FLKFormer: Frequency-Enhanced Large-Kernel Framework for Object Detection in UAV Imagery

UAV object detection remains challenging due to large scale variation, dense small objects, frequent occlusion, and complex background interference. Existing CNN-based detectors are often limited by weak small-object representation, while Transformer-based detectors may not adequately preserve local details in dense aerial scenes. This paper proposes a dual-path detection framework that integrates frequency-domain enhancement with large-kernel convolution and Transformer-based global modeling. An FFT Large-Kernel Convolution (FFLKC) module is introduced to enhance high-frequency details and enlarge the effective receptive field. A Transformer pathway with Full-Process Feature Attention (FPFA) is designed to strengthen long-range dependency modeling and semantic representation.
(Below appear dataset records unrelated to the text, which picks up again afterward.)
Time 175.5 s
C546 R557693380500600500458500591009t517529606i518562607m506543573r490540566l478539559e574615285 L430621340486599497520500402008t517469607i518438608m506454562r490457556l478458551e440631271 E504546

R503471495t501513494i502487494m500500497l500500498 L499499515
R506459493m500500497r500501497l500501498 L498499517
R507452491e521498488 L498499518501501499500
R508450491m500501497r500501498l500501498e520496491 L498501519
A Frequency-Semantic Memory-guided Adaptive Fusion (FMSAF) module is further employed to integrate local detail features and global contextual information. Experiments on UAVDT and VisDrone demonstrate that the proposed method achieves superior overall detection performance and stronger small-object perception than mainstream detectors. The method reaches 58.7 $AP$ and 51.8 $A{P}_S$ on UAVDT, and 39.4 $AP$ and 30.5 $A{P}_S$ on VisDrone. Qualitative and quantitative results verify the effectiveness of the proposed design in improving detection quality under complex UAV backgrounds.